The Notes will be our senior unsecured obligations and will rank senior in right of payment to our future indebtedness that is expressly subordinated in right of payment to the Notes; equal in right of payment to our future unsecured indebtedness that is not so subordinated, including the $460.0 million aggregate principal amount of 3.25% Convertible Senior Notes due 2023 (the “2023 Convertible Notes”); effectively junior in right of payment to our future secured indebtedness to the extent of the value of the assets securing such indebtedness; and structurally subordinated to all existing and future indebtedness and other liabilities (including trade payables) incurred by our subsidiaries.
Concurrently with this offering, we are offering 2,400,000 shares of our common stock pursuant to a separate prospectus supplement and accompanying base prospectus (the “Concurrent Common Stock Offering”). We have granted the underwriters of the Concurrent Common Stock Offering a 30-day option to purchase up to an additional 360,000 shares of our common stock. This offering and the Concurrent Common Stock Offering are not contingent upon one another.
Pursuant to a securities purchase agreement with Samsara BioCapital, L.P. ("Samsara"),one of our existing stockholders, dated as of May 8, 2019 (the “Private Placement Agreement”), we will sell to Samsara, in a private placement exempt from the registration requirements of the Securities Act of 1933, as amended (the “Securities Act”), and at a sale price equal to the price to the public in the Concurrent Common Stock Offering,119,760 shares of our common stock (the “Concurrent Private Placement”).
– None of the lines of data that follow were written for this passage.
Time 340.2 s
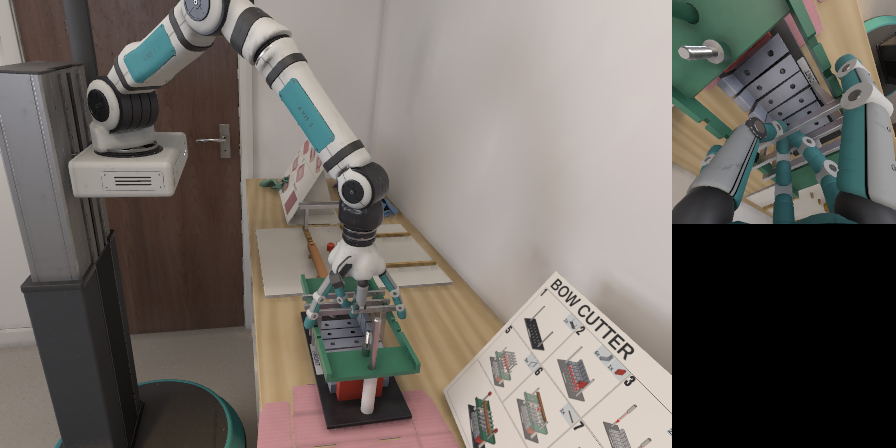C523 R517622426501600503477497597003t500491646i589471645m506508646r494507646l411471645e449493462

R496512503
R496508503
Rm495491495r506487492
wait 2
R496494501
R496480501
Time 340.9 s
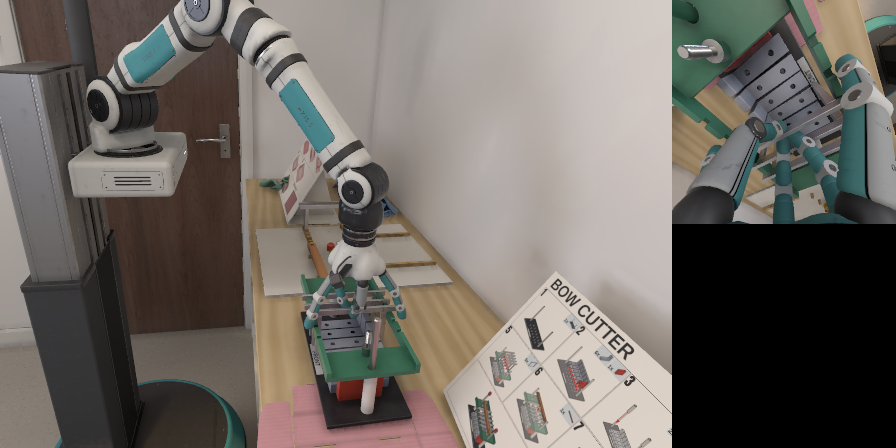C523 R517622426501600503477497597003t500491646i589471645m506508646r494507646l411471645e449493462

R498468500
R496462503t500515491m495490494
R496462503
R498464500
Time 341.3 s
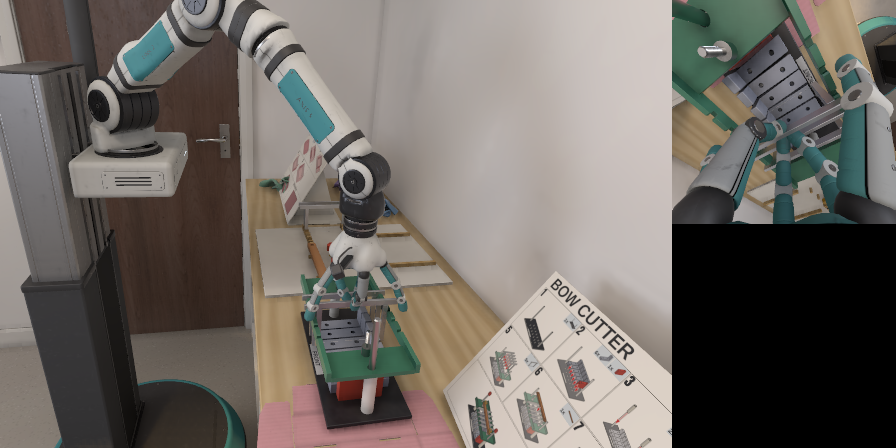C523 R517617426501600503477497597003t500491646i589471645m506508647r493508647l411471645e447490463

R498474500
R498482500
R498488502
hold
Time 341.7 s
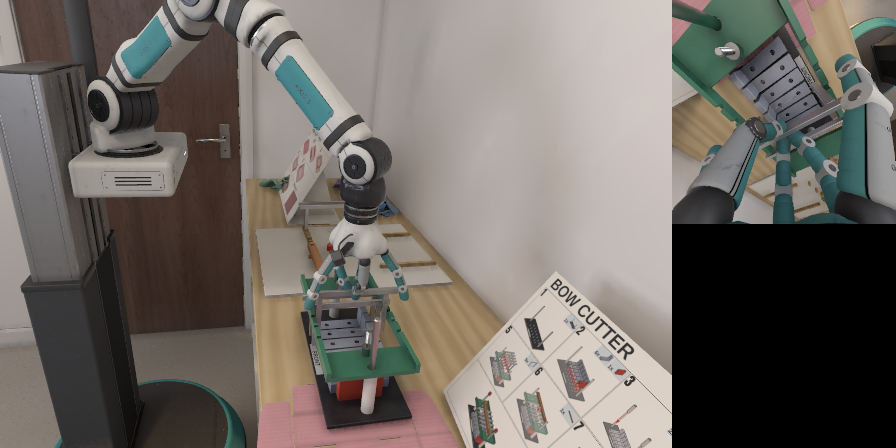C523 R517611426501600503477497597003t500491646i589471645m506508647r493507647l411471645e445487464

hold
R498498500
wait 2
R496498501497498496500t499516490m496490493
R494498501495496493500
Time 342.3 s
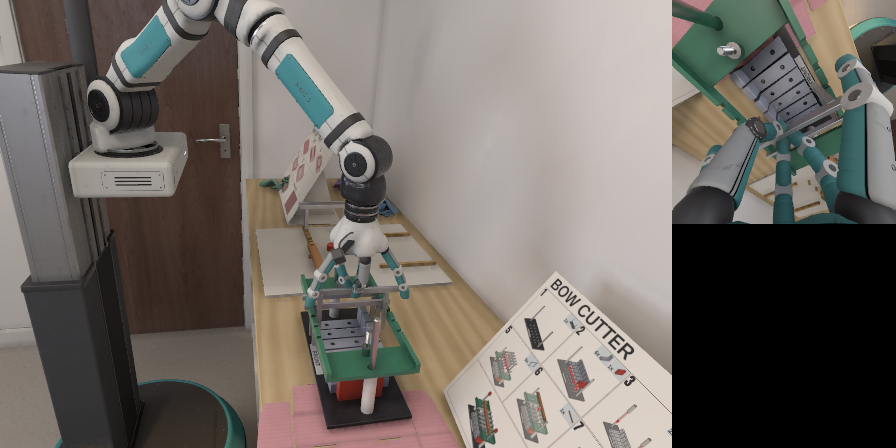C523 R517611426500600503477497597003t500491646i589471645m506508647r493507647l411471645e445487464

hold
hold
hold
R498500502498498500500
The consummation of the Concurrent Private Placement is contingent on the closing of the Concurrent Common Stock Offering and the satisfaction of certain other customary conditions. However, neither the consummation of this offering nor the consummation of the Concurrent Common Stock Offering is contingent on the consummation of the Concurrent Private Placement.
We do not intend to apply to list the Notes on any securities exchange or any automated dealer quotation system. Our common stock is listed on The Nasdaq Global Select Market under the symbol “ICPT.” The Last Reported Sale Price of our common stock on the Nasdaq Global Select Market on May 9, 2019 was $83.90 per share.
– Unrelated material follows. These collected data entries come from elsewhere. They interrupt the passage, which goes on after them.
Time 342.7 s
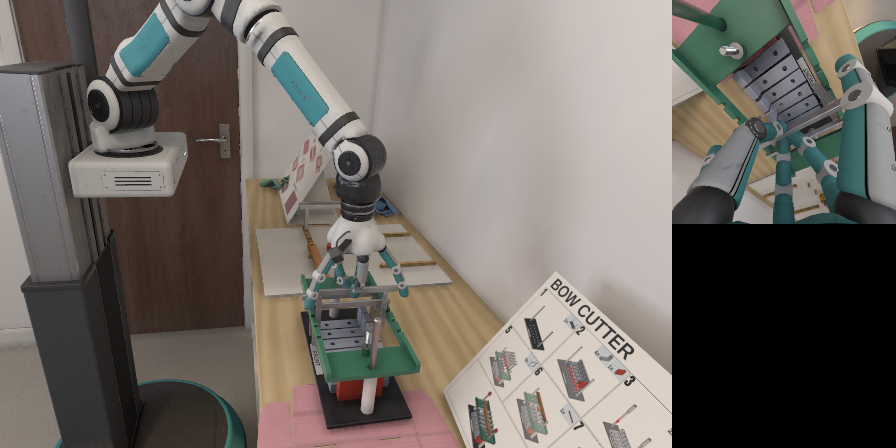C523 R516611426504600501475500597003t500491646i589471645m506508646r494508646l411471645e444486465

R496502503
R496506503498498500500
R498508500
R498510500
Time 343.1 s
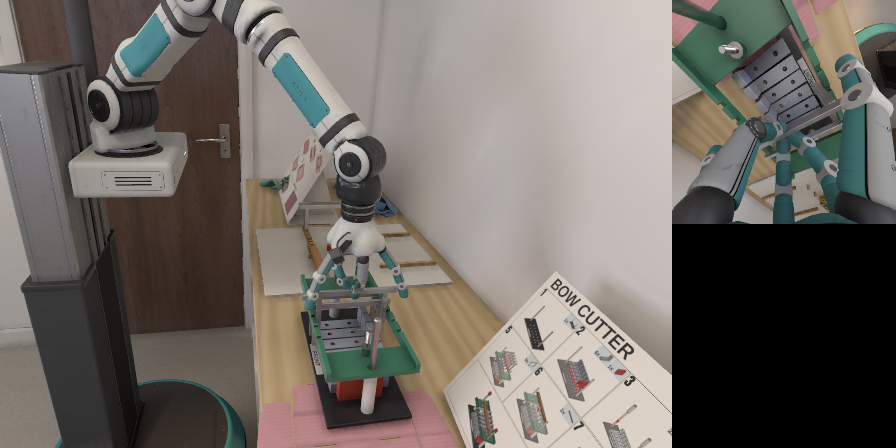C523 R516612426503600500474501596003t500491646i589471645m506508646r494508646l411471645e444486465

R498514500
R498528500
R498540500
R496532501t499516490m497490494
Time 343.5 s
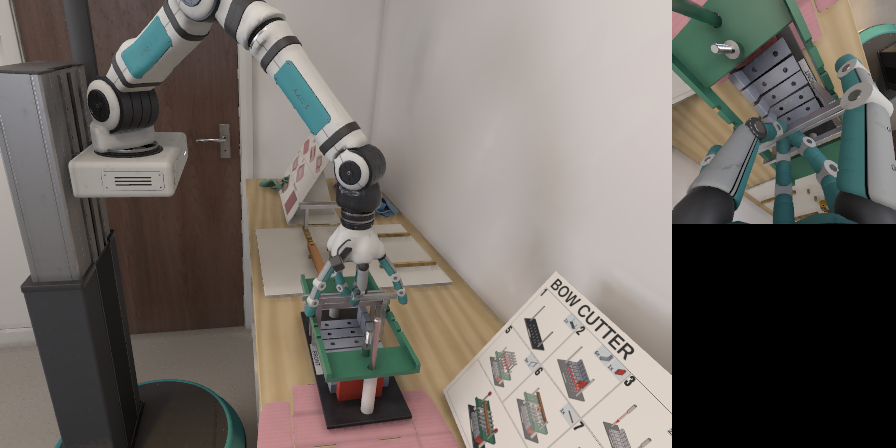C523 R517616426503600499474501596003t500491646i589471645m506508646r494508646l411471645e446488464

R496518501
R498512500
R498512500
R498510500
Investing in the Notes involves a high degree of risk. See “Risk Factors” beginning on page
S-9 of this prospectus supplement and on page 2 of the accompanying base prospectus, as well as those risks described in our most recent Annual Report on Form 10-K and in our other filings with the Securities and Exchange Commission.
| | | Per Note | | | Total | |
Public offering price(1) | | | | $ | 1,000 | | | | | $ | 200,000,000 | | |
Underwriting discounts and commissions | | | | $ | 27.50 | | | | | $ | 5,500,000 | | |
Proceeds, before expenses, to us | | | | $ | 972.50 | | | | | $ | 194,500,000 | | |
(1)
Plus accrued interest, if any, from May 14, 2019.
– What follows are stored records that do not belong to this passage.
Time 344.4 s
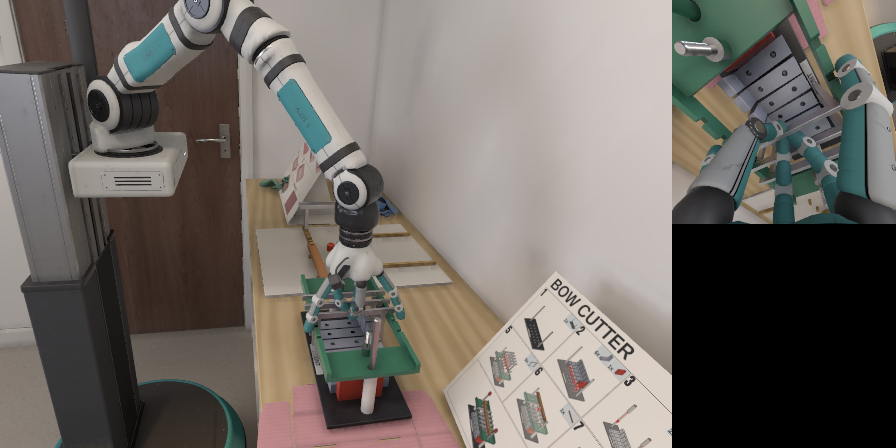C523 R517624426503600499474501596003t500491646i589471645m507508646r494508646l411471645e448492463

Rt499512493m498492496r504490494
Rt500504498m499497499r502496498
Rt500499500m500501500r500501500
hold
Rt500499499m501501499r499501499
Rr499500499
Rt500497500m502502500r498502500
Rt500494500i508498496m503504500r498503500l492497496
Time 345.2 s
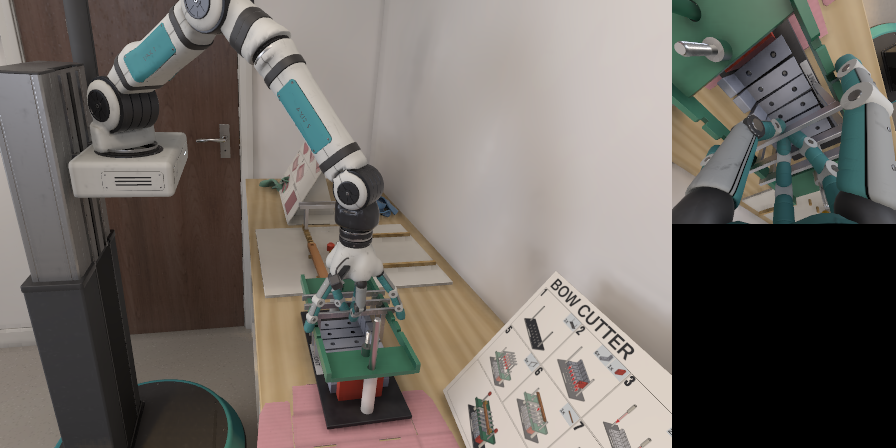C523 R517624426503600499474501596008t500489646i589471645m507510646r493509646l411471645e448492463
We have granted the underwriters the right to purchase, exercisable within a 30-day period, up to an additional $30,000,000 principal amount of Notes, solely to cover over-allotments.
Neither the Securities and Exchange Commission nor any state securities commission has approved or disapproved of the Notes or determined if this prospectus supplement or the accompanying base prospectus is truthful or complete. Any representation to the contrary is a criminal offense.
We expect that delivery of the Notes will be made to investors in book-entry form through The Depository Trust Company on or about May 14, 2019.
Joint Book-Running Managers
| Goldman Sachs & Co. LLC | | | Credit Suisse | | | Jefferies | |
Lead Manager
RBC Capital Markets
Co-Manager
JMP Securities
The date of this prospectus supplement is May 9, 2019.